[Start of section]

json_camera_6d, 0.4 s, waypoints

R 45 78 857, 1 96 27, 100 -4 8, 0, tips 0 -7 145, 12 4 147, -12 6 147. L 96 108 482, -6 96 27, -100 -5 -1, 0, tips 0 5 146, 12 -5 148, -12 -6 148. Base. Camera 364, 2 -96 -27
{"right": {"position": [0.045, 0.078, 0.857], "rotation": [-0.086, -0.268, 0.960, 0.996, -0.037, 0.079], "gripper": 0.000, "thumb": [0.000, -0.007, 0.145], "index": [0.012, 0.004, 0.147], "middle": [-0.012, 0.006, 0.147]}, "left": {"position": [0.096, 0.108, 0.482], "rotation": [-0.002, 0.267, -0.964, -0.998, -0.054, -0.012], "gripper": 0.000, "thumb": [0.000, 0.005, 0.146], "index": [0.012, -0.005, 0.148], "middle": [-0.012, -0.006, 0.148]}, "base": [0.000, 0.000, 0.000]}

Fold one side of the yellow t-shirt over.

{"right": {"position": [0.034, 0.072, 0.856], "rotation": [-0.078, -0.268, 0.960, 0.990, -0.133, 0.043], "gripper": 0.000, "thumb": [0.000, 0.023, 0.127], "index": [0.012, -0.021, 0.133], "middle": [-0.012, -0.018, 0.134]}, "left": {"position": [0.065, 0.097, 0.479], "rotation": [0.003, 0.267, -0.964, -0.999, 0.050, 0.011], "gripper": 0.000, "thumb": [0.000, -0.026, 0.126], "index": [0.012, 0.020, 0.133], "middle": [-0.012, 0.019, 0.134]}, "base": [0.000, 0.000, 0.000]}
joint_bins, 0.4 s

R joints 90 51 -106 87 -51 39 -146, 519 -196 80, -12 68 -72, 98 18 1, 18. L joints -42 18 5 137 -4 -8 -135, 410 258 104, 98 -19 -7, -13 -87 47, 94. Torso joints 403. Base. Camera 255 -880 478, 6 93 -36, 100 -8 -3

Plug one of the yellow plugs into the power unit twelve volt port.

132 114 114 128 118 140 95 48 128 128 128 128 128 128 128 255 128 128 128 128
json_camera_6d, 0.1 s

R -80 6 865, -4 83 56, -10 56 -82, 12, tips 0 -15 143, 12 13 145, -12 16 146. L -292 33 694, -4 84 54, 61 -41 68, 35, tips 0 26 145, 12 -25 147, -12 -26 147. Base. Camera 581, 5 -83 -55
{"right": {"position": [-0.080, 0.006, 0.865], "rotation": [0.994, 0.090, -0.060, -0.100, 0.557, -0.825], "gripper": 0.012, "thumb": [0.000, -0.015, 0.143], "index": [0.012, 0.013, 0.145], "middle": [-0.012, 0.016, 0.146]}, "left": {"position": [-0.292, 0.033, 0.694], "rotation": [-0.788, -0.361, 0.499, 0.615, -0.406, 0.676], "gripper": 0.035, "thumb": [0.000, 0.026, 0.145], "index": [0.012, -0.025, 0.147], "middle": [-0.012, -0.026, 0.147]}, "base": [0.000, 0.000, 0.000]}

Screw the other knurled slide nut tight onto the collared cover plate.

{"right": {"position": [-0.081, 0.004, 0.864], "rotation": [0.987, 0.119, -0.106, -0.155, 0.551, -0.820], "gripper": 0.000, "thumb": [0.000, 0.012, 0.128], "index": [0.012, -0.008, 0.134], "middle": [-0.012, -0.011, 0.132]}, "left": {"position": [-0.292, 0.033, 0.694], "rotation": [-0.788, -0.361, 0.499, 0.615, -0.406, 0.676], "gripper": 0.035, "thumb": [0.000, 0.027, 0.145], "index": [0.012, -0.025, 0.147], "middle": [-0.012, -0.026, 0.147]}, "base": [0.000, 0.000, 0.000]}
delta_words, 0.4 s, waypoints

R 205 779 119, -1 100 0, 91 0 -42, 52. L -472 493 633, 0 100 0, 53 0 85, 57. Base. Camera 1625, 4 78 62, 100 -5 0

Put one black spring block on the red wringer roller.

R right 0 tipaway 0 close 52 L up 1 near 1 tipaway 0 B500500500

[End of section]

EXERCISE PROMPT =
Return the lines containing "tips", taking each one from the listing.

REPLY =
R 45 78 857, 1 96 27, 100 -4 8, 0, tips 0 -7 145, 12 4 147, -12 6 147. L 96 108 482, -6 96 27, -100 -5 -1, 0, tips 0 5 146, 12 -5 148, -12 -6 148. Base. Camera 364, 2 -96 -27
R -80 6 865, -4 83 56, -10 56 -82, 12, tips 0 -15 143, 12 13 145, -12 16 146. L -292 33 694, -4 84 54, 61 -41 68, 35, tips 0 26 145, 12 -25 147, -12 -26 147. Base. Camera 581, 5 -83 -55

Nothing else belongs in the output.